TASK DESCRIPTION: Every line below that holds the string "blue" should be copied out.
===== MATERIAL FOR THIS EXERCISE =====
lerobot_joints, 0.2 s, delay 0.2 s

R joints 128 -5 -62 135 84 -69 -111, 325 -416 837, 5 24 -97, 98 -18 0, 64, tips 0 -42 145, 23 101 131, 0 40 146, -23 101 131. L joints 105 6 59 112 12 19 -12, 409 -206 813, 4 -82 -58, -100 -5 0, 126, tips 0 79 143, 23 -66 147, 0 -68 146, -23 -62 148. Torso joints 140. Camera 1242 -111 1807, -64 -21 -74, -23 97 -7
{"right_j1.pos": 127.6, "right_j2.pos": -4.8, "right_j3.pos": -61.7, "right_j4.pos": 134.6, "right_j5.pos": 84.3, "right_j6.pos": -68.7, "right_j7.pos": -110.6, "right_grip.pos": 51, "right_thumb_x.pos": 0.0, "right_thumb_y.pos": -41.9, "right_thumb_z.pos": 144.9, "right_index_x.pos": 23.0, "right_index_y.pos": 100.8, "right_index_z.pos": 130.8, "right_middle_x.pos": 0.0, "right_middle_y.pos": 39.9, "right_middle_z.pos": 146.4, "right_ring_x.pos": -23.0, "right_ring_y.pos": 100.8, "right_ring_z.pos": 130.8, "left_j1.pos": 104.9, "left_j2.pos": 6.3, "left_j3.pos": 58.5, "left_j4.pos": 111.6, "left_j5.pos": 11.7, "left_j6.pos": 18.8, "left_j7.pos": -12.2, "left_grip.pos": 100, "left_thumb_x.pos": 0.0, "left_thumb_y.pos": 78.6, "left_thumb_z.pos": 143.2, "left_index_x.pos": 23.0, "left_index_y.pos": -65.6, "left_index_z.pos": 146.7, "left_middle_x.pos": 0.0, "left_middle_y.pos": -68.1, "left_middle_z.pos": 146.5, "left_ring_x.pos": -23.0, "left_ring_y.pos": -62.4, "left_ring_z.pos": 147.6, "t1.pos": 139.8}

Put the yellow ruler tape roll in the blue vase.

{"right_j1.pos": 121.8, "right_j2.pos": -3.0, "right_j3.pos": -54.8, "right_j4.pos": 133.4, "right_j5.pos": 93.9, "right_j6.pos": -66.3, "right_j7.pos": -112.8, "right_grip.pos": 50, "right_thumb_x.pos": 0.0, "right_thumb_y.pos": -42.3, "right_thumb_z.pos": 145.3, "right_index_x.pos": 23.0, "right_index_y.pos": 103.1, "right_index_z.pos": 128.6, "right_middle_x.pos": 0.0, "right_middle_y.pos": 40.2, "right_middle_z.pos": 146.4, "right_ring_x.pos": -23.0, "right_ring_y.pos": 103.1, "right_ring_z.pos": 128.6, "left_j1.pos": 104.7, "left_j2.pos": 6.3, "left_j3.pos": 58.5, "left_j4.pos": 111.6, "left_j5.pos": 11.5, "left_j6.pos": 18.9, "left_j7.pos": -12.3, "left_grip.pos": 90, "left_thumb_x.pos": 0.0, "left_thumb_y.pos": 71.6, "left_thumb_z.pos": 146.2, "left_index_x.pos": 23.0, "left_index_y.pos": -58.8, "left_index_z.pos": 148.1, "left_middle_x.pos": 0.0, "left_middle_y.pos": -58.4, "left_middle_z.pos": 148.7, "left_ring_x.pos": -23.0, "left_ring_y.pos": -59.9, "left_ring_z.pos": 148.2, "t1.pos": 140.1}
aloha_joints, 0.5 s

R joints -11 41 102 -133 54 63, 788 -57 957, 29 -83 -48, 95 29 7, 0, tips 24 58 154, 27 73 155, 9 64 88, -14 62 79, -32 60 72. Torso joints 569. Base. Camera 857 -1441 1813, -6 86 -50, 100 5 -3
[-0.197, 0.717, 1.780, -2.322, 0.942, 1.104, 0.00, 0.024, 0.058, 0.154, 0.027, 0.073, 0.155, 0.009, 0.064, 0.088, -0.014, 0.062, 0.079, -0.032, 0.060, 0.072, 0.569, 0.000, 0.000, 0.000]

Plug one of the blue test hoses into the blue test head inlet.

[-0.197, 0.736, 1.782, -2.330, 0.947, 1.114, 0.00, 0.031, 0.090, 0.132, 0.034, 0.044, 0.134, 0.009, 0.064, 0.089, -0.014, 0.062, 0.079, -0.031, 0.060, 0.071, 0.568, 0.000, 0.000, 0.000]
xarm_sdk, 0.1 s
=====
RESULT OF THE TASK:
Put the yellow ruler tape roll in the blue vase.
Plug one of the blue test hoses into the blue test head inlet.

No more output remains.